Graphically, the game looks good for PS1 standards. It goes for a fully 3D look and can pull it off without any major slowdown issues. The soundtrack was composed by Michael Giacchino, a man with an impressive list of credits too numerous to name here and he would go on to compose many more Medal of Honor games. The music is of a cinematic quality that would fit well with any film or even documentary of the time. The sound design is also solid even with the silly German accents on the Nazi enemies.

Most of the game is your standard first person shooter fare. You run through linear levels, and you take down any opposition in your way. You have a nice assortment of guns from the era including: M1 Garand, Thompson, MP40, BAR, Bazooka and more. You also get grenades, but you must select them like a gun to use them. An antiquated concept that thankfully is long gone. The controls for the game are interesting. You have DualShock support, but the default scheme does not utilize it properly. If you plan to play this game, I recommend switching to control scheme number 4. Here the game feels like a more modern shooter. I would not say it is Halo or Titanfall, but it works much better for us used to how shooters play nowadays. Credit the dev team for putting that forward thinking scheme in there.
There are a few missions that stand out near the beginning of the game. Here, you go undercover dressed as an SS Officer and are meant to sneak around to accomplish your goals. These missions are managed well, but it is easy to completely mess it up and have to shoot your way through. You get a silenced pistol which can make this task not as mission ending as Metal Gear or Splinter Cell. The best part is you have your papers at the ready and when a Nazi asks you a question you can show them to them, and they let you go. It is silly and doesn't always work but it fits with the nature of the game, and I applaud them for trying something different.

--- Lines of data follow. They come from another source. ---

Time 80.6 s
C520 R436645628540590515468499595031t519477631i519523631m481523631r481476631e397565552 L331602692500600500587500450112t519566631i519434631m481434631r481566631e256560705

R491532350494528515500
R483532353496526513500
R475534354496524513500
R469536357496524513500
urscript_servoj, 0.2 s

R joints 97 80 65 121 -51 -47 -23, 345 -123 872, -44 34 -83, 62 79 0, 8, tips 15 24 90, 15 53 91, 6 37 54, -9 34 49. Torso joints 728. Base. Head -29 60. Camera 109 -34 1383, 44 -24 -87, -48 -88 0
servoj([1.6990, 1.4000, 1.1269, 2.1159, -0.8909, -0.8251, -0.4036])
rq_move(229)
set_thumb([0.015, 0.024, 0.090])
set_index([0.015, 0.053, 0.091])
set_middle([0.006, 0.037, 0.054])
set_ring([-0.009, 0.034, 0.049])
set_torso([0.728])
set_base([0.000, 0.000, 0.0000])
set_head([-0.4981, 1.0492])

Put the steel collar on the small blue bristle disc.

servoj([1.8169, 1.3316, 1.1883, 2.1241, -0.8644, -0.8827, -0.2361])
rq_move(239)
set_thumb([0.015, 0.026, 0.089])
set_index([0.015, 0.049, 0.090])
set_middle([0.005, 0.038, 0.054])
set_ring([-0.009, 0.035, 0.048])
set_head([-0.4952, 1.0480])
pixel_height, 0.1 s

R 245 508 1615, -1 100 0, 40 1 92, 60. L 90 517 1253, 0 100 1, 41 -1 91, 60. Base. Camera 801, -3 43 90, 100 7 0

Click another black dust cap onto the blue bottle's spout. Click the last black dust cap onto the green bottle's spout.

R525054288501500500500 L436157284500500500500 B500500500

The game took me a little over 6 hours to complete. There are 7 missions in total with 3 to 4 parts to each one. The pacing is great with not much down time. The environments range from open air forests and train stations to underground sewers, mine caves and laboratories. It ends up feeling more like a corridor shooter than anything but that was the best they could do with their resources. The downsides of the game are an incredibly short draw distance, lack of a checkpoint system and samey level design. The game is also lacking in the historical documentation that later games in the series would be abundant with. I applaud them for adding FMV of war footage of the time and having a documentary style presentation, but it is not as refined as it would become in later entries, which is potentially a limit of the technology they had.
Overall, this is a solid shooter for the PS1 and is part of that step ladder in the evolution of the genre. You go from Goldeneye to Medal of Honor to Alien Resurrection to Halo in terms of refining the genre on console. Sparking a whole sub-genre that dominated for a decade is also impressive and I was glad to see the game is still fun to play after all this time. Coming to this game for the first time, I did not think the game had aged all that much. Graphically it was on the older side, but it plays well, runs great and was a fun experience. The Medal of Honor series would continue from here and become iffy at best in terms of quality, but the first game still stands up as a classic FPS.